Ecos is a co-simulation engine.

Ecos (Easy co-simulation) is a fast, efficient and very easy to use co-simulation engine written in modern C++.

Ecos provides the following features:
  • FMI for Co-simulation version 1.0, 2.0 & 3.0.
  • SSP version 1.0.
  • Optional per process/remote model execution.
  • Post-simulation plotting using matplotlib.
  • Command-line-interface (CLI).
  • Simplified Python and C interface.
  • Simple build process (simply build with CMake or pip install).
  • Minimal (and bundled) build depedencies.

Building

Ecos bundles all required dependencies. Just build.

//windows
cmake . -A x64 -B build -DECOS_BUILD_EXAMPLES=ON -DECOS_BUILD_TESTS=ON -DCMAKE_BUILD_TYPE=Release
cmake --build build --config Release

//linux
cmake . -B build -DECOS_BUILD_EXAMPLES=ON -DECOS_BUILD_TESTS=ON -DCMAKE_BUILD_TYPE=Release
cmake --build build

Per process / remote execution

Ecos enables models to run on separate processes, possibly on another PC. Simply prepend proxyfmu://localhost?file= to the path of the fmu(s) you load. This is effectively achieved using simplesocket in conjunction with flexbuffers.

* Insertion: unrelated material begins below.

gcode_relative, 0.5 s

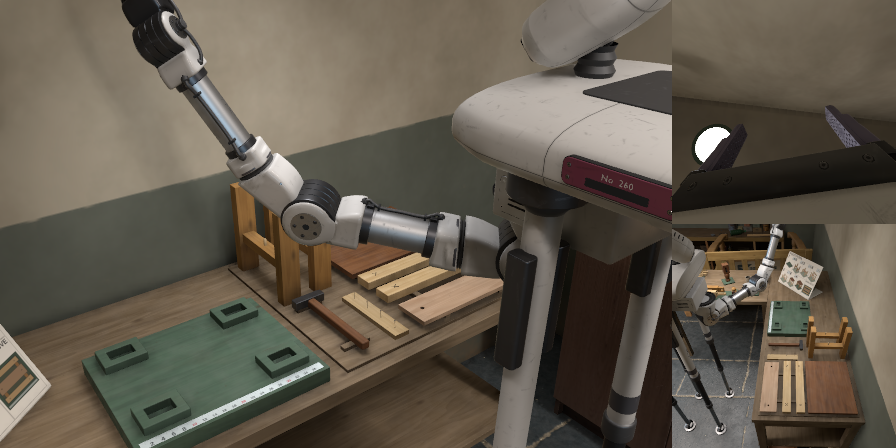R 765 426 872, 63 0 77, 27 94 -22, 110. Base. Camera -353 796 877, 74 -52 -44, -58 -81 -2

Just make sure that the proxyfmu target built by libecos is on PATH.

Example

using namespace ecos;

int main() {
    
    simulation_structure ss;

    // add models
    ss.add_model("chassis", "chassis.fmu");
    ss.add_model("ground", "ground.fmu");
    ss.add_model("wheel", "wheel.fmu");
    
    //make connections
    ss.make_connection<double>("chassis::p.e", "wheel.p1::e");
    ss.make_connection<double>("wheel::p1.f", "chassis.p::f");
    ss.make_connection<double>("wheel::p.e", "ground.p::e");
    ss.make_connection<double>("ground::p.f", "wheel.p::f");
    
    // setup initialValues
    std::map<variable_identifier, scalar_value> map;
    map["chassis::C.mChassis"] = 4000.0;
    ss.add_parameter_set("initialValues", map);
    
    auto sim = ss.load(std::make_unique<fixed_step_algorithm>(1.0 / 100), "initialValues");
    
    sim->init();
    sim->step_until(10);
    
    sim->terminate();
}

SSP example

using namespace ecos;

int main() {
    
    auto ss = load_ssp("quarter-truck.ssp");

    // use a fixed-step algorithm and apply parameterset from SSP file
    auto sim = ss->load(std::make_unique<fixed_step_algorithm>(1.0 / 100), "initialValues");
    
    // setup csv logging
    csv_config config;
    config.register_variable("chassis::zChassis"); // logs a single variable
    
    auto csvWriter = std::make_unique<csv_writer>("data.csv", config);
    csvWriter->enable_plotting("ChartConfig.xml"); // enable post-simulation plotting
    sim->add_listener(std::move(csvWriter));
    
    sim->init();
    sim->step_until(10);
    
    sim->terminate();
}

Command line interface

Options:
  -h [ --help ]                 Print this help message and quits.
  -v [ --version ]              Print program version.
  -i [ --interactive ]          Make execution interactive.
  -l [ --logLevel ] arg (=info) Specify log level [trace,debug,info,warn,err,of
                                f].
  --path arg                    Location of the fmu/ssp to simulate.
  --stopTime arg (=1)           Simulation end.
  --startTime arg (=0)          Simulation start.
  --stepSize arg                Simulation stepSize.
  --rtf arg (=-1)               Target real time factor (non-positive number ->
                                inf).
  --noLog                       Disable CSV logging.
  --noParallel                  Run single-threaded.
  --logConfig arg               Path to logging configuration.
  --chartConfig arg             Path to chart configuration.
  --scenarioConfig arg          Path to scenario configuration.

Python interface

To use the python interface, simply clone the project and run:

pip install ./ecospy

Note: You will need wheel in addition to the compile-time requirements listed further below

Example
print(f"Ecoslib version: {EcosLib.version()}")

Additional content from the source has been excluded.